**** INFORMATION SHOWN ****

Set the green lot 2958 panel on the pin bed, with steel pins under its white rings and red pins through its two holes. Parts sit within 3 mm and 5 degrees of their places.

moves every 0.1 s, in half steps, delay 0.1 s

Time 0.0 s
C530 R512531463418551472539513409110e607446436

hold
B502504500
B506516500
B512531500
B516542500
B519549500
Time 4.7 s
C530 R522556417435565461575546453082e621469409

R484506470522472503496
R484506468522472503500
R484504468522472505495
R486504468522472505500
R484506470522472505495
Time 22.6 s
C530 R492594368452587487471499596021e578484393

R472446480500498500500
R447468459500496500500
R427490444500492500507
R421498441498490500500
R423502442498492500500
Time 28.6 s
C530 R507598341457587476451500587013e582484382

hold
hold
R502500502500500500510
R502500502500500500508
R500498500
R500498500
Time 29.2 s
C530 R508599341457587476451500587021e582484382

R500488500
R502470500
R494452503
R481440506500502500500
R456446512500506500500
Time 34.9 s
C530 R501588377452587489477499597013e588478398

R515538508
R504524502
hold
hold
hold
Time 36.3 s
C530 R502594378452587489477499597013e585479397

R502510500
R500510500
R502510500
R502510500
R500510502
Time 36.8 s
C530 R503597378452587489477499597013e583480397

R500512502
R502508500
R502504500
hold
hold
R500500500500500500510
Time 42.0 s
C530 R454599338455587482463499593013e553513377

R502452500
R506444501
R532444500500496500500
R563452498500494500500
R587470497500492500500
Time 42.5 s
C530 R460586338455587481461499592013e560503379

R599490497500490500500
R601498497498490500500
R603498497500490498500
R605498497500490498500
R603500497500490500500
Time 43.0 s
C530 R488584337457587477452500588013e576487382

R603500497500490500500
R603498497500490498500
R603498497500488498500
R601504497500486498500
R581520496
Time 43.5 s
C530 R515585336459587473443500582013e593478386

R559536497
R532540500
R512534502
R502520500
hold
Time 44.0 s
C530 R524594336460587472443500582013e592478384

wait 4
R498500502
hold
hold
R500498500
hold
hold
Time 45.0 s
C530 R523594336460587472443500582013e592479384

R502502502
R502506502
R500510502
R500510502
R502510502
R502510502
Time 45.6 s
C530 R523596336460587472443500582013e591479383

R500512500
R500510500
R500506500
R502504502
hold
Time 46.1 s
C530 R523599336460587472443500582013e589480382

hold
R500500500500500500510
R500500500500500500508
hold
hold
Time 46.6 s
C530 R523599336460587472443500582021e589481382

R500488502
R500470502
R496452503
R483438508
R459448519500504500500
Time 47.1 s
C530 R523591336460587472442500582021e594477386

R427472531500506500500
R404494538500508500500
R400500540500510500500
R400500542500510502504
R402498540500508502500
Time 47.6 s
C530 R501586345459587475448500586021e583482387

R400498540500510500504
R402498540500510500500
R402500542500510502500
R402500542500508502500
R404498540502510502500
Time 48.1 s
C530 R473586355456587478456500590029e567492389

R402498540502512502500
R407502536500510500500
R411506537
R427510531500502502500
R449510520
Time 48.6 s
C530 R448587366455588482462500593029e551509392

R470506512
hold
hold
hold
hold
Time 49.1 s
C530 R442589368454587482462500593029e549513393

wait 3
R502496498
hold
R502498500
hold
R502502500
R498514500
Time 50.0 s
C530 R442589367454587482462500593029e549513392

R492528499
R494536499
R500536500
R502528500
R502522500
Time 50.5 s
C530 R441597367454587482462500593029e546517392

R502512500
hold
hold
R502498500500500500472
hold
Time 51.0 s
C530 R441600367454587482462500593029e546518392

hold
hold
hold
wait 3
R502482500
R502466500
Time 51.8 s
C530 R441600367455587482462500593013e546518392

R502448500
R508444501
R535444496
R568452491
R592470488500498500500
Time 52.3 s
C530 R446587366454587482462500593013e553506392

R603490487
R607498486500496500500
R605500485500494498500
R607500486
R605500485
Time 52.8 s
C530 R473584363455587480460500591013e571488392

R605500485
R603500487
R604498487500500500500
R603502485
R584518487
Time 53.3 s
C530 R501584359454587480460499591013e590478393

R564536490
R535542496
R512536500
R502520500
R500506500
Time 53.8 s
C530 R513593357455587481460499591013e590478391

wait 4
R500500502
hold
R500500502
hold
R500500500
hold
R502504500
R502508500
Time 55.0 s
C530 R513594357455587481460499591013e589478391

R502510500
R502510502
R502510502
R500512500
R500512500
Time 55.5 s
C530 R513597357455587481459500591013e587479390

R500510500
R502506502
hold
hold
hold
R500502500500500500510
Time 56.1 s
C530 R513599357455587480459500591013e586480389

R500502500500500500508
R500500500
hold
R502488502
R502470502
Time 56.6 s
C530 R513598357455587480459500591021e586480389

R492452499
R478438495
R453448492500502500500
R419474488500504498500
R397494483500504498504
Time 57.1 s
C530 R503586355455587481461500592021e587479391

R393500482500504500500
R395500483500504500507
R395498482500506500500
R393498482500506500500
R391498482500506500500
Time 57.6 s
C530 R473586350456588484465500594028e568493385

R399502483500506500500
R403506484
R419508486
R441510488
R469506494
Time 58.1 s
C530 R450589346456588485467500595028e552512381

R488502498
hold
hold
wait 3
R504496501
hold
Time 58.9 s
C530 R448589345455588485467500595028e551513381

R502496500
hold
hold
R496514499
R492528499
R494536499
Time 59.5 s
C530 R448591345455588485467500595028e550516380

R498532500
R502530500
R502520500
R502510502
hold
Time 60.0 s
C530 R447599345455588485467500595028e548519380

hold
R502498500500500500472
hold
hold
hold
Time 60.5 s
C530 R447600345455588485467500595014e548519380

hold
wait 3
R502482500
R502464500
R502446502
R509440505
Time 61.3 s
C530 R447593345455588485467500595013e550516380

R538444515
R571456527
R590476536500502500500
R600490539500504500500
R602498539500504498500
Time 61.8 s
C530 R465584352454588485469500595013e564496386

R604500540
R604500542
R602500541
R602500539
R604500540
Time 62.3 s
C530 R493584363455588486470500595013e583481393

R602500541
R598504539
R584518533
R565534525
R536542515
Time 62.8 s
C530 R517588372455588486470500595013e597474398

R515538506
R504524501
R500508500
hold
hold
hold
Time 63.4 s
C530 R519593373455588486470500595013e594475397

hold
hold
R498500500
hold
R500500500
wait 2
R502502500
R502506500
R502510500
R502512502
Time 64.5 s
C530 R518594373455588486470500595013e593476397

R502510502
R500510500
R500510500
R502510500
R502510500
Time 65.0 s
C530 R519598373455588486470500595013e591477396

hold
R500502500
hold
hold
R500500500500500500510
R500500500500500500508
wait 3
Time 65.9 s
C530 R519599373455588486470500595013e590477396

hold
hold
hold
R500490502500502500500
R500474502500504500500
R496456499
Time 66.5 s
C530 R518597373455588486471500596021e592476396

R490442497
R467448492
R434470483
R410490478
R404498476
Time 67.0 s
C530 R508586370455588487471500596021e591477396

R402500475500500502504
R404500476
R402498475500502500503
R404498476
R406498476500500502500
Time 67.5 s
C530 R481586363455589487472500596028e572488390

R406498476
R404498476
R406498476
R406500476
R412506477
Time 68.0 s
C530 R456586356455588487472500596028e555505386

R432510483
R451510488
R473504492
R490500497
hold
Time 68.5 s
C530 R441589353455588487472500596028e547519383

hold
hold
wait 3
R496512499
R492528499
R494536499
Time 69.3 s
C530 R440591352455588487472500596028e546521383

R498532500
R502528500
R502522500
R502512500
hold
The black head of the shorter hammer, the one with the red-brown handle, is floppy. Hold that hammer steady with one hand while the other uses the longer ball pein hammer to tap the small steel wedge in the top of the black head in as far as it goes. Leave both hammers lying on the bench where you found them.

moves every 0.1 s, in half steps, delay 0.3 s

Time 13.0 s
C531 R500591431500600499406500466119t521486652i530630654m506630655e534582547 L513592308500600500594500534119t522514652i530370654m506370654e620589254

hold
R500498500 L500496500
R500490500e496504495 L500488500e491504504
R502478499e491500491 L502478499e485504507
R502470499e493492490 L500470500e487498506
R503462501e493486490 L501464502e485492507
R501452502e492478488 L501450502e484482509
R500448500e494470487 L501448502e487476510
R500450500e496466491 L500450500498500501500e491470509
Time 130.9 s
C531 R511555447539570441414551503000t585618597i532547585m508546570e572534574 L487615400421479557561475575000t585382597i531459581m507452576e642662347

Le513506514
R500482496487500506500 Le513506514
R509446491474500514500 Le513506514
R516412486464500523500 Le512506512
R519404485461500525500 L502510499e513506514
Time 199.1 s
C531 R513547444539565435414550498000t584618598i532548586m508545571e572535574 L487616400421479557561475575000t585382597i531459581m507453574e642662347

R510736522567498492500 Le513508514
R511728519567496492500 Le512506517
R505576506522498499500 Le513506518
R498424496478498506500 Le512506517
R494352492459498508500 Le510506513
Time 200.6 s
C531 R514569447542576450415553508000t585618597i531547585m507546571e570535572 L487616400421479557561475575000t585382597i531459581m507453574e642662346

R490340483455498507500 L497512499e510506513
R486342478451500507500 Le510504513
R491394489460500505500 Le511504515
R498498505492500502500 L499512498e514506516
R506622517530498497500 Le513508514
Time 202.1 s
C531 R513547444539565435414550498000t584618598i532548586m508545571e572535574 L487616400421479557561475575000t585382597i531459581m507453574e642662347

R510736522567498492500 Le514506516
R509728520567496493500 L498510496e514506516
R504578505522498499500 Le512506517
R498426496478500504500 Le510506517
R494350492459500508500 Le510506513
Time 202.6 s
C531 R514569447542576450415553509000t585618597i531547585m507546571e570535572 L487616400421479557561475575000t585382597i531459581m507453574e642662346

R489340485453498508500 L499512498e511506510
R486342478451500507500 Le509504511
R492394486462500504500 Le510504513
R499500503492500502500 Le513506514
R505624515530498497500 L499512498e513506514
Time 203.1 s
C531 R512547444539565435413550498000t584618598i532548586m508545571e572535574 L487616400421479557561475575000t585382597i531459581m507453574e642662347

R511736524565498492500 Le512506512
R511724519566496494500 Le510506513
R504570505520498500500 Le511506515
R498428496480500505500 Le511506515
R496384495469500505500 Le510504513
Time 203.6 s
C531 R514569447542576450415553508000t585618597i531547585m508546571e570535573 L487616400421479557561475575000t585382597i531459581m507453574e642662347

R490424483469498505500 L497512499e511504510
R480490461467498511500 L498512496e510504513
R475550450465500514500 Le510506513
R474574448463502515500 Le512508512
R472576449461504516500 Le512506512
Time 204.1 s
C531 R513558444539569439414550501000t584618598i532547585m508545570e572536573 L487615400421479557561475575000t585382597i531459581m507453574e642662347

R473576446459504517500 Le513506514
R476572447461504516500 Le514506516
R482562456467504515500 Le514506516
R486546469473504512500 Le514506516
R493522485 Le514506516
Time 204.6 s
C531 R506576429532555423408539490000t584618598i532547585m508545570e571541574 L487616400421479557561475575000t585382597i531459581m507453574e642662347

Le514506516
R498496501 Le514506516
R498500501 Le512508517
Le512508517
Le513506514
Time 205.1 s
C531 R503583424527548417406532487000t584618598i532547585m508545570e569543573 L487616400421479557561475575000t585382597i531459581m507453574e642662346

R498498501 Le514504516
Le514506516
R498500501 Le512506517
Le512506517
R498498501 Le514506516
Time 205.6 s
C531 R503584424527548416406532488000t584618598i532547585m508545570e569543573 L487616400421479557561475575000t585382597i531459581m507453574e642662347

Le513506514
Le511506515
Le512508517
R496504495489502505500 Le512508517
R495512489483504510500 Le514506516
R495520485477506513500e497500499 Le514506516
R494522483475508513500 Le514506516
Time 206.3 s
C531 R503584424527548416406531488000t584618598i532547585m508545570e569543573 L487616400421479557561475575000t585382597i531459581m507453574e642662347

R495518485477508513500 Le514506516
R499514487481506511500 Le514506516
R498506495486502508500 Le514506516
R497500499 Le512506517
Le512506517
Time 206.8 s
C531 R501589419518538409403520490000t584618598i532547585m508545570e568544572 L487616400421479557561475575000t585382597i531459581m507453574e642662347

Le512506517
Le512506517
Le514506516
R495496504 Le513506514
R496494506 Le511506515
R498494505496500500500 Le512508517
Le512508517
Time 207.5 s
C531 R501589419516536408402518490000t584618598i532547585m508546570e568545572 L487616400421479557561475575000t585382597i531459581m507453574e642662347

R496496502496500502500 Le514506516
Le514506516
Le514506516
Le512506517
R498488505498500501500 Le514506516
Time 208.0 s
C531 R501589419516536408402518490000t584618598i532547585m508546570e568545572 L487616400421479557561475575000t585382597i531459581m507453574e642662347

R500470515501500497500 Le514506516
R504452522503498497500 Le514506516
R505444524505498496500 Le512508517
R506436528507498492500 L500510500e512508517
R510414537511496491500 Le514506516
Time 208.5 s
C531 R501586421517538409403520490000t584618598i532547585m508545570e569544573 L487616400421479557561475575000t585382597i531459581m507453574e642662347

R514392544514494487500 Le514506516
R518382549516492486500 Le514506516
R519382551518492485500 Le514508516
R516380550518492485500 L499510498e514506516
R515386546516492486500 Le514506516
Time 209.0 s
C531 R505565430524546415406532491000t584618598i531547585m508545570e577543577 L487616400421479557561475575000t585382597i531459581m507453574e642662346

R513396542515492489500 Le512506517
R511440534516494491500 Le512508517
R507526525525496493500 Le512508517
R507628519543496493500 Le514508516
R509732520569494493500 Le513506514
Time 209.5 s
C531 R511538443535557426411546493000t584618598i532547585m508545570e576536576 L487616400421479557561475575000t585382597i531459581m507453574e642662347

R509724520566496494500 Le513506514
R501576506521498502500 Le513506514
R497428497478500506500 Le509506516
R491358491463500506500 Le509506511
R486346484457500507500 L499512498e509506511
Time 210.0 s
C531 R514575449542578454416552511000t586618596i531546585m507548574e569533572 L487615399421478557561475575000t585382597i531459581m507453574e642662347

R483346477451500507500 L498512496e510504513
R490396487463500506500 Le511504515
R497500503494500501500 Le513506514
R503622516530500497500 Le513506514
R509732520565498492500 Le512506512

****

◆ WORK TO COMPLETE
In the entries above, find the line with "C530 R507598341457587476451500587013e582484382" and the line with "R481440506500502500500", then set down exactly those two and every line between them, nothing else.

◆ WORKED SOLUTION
C530 R507598341457587476451500587013e582484382

hold
hold
R502500502500500500510
R502500502500500500508
R500498500
R500498500
Time 29.2 s
C530 R508599341457587476451500587021e582484382

R500488500
R502470500
R494452503
R481440506500502500500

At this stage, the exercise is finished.